Skip to content

Download website with wget

There is plenty options, but easiest one is use command line. The wget is command line utility allows you to download whole web pages, files and images from the specific URL.

Follow command works just fine:

Terminal window
wget -nd -nc -np \
-e robots=off \
--recursive -p \
--level=1 \
--accept jpg,jpeg,png,gif \
[example.website.com]

What’s mean all that?

  • -nd, --no-directories: Do not create a hierarchy of directories when retrieving recursively.
  • -nc, --no-clobber: Do not overwrite existing files.
  • -np, --no-parent: Do not ever ascend to the parent directory when retrieving recursively.
  • -e robots=off: execute command robots=off as if it was part of .wgetrc file. This turns off the robot exclusion which means you ignore robots.txt and the robot meta tags (you should know the implications this comes with, take care).
  • -r, --recursive: Turn on recursive retrieving
  • -p, --page-requisites: Download all the files that are necessary.
  • -l depth, --level=depth: Specify recursion maximum depth level.
  • -A, --accept: Accepted file extensions.

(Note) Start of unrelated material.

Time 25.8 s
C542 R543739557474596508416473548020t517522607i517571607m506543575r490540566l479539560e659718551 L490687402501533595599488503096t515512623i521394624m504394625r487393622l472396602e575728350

Other useful download options:

  • -H: span hosts (wget doesn’t download files from different domains or subdomains by default)
  • --random-wait: This option causes the time between requests to vary between 0.5 and 1.5
  • --wait 1.0: Wait the specified number of seconds between the retrievals.
  • --limit-rate=amount: Limit the download speed to amount bytes per second
  • -U "Mozilla/5.0 (Windows NT 10.0; Win64; x64) AppleWebKit/537.36 (KHTML, like Gecko) Chrome/74.0.3729.169 Safari/537.36": Identify as agent-string to the HTTP server as Mozilla Firefox from Windows

Read more on wget manual page.

Real world example

Download all Homophones, Weakly images since 2011

Terminal window
wget -nd -nc -np \
-e robots=off \
--recursive -p \
--level=1 \
--accept jpg,jpeg \
-H --random-wait \
-U "Mozilla/5.0 (Windows NT 10.0; Win64; x64) AppleWebKit/537.36 (KHTML, like Gecko) Chrome/74.0.3729.169 Safari/537.36" \
http://homophonesweakly.blogspot.com/{2011..2019}

Download website mirror

Terminal window
wget --mirror \
--convert-links \
--adjust-extension \
--page-requisites \
--no-parent \
--no-check-certificate http://example.com